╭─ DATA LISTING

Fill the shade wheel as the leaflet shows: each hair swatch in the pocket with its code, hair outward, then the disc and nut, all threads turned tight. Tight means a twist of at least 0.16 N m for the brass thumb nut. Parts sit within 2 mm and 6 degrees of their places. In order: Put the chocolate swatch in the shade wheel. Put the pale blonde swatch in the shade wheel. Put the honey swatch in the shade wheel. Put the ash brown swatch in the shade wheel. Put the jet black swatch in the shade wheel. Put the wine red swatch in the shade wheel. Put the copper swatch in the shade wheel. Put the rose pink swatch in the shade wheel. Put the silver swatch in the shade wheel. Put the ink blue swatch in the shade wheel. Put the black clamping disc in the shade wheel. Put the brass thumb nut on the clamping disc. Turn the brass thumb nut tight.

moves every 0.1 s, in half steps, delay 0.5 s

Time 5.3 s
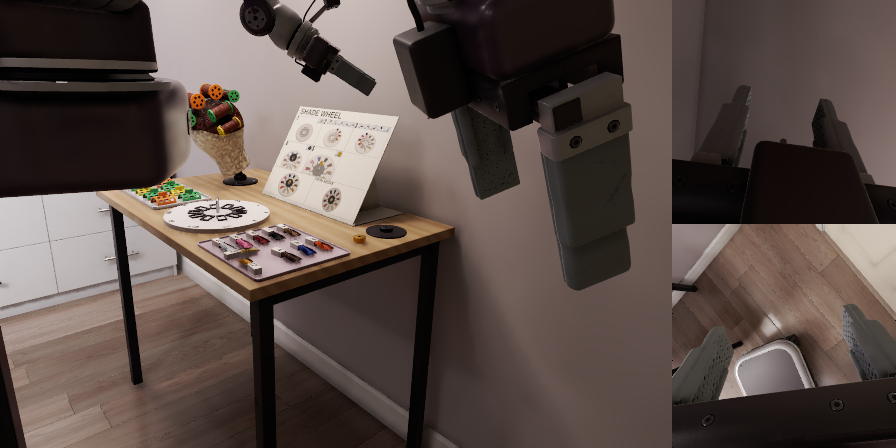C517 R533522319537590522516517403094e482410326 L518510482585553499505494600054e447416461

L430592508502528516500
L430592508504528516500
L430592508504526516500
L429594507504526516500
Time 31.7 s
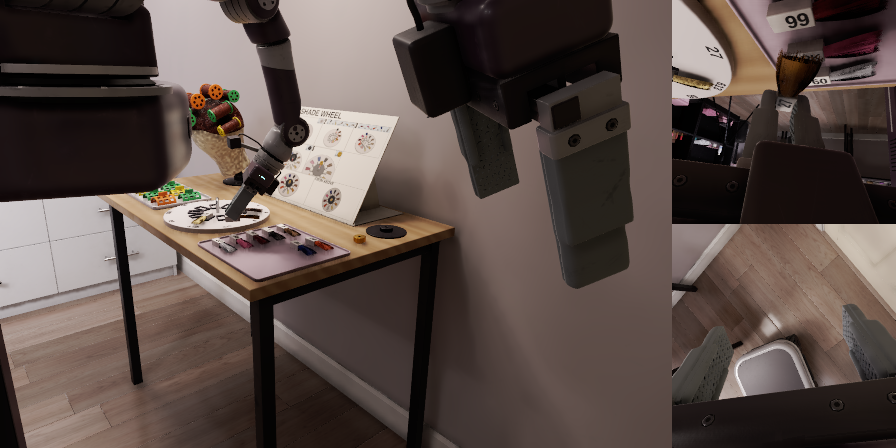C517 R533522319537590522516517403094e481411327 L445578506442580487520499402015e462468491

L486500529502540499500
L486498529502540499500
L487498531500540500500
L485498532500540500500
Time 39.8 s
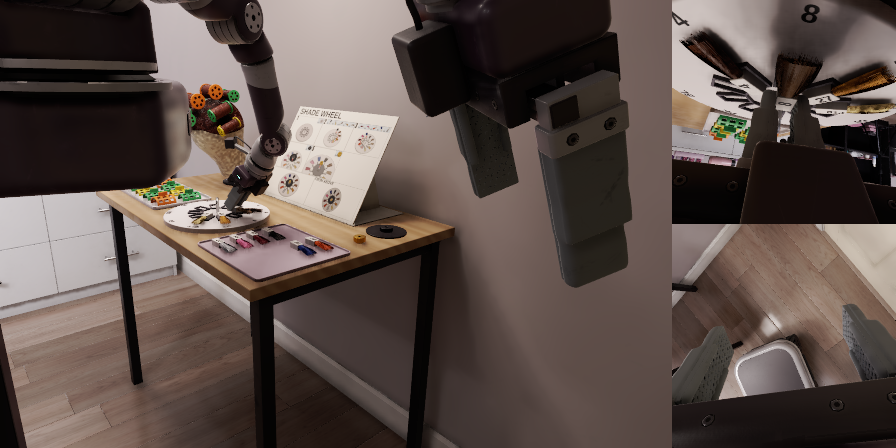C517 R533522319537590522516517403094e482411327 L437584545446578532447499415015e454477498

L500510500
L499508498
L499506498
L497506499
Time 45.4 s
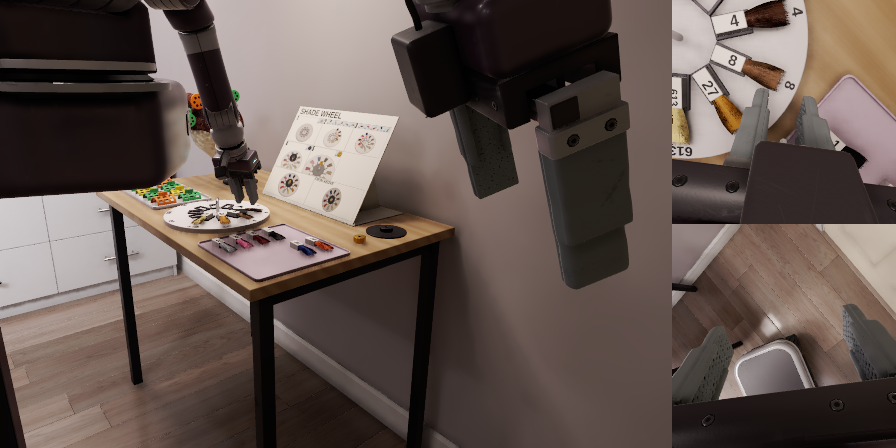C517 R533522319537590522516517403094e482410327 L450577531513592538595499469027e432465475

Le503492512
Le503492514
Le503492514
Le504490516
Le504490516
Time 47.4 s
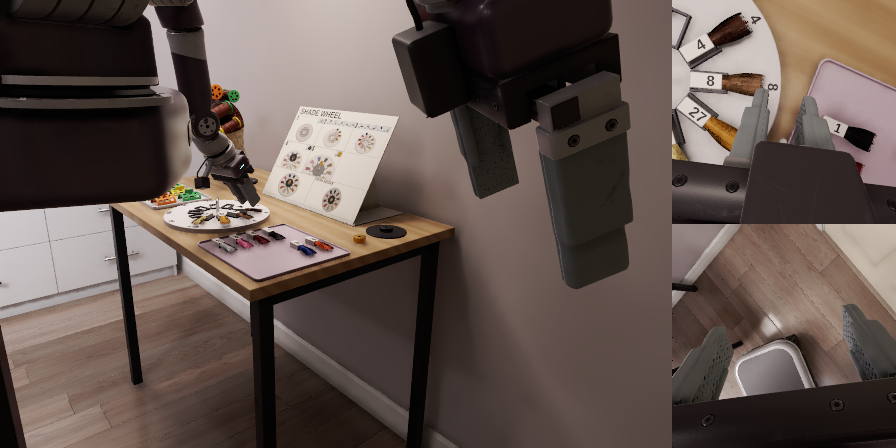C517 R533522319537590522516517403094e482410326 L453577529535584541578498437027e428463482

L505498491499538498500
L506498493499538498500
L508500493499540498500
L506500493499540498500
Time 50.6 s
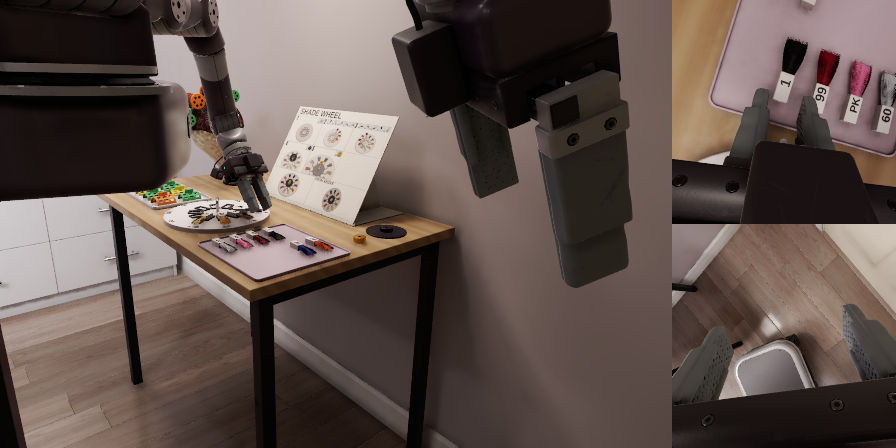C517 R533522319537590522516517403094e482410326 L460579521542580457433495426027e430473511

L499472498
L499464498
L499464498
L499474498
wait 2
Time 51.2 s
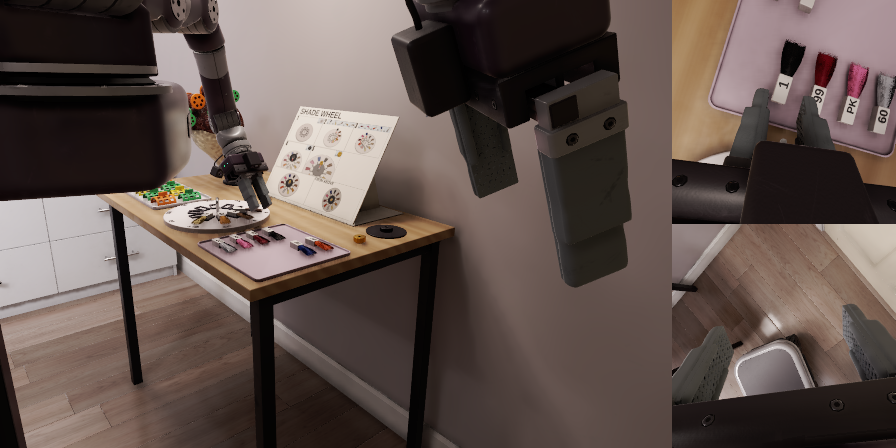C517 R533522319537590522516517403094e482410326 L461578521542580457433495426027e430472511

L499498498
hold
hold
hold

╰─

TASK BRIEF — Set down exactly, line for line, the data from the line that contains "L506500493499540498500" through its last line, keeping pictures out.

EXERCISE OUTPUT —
L506500493499540498500
Time 50.6 s
C517 R533522319537590522516517403094e482410326 L460579521542580457433495426027e430473511

L499472498
L499464498
L499464498
L499474498
wait 2
Time 51.2 s
C517 R533522319537590522516517403094e482410326 L461578521542580457433495426027e430472511

L499498498
hold
hold
hold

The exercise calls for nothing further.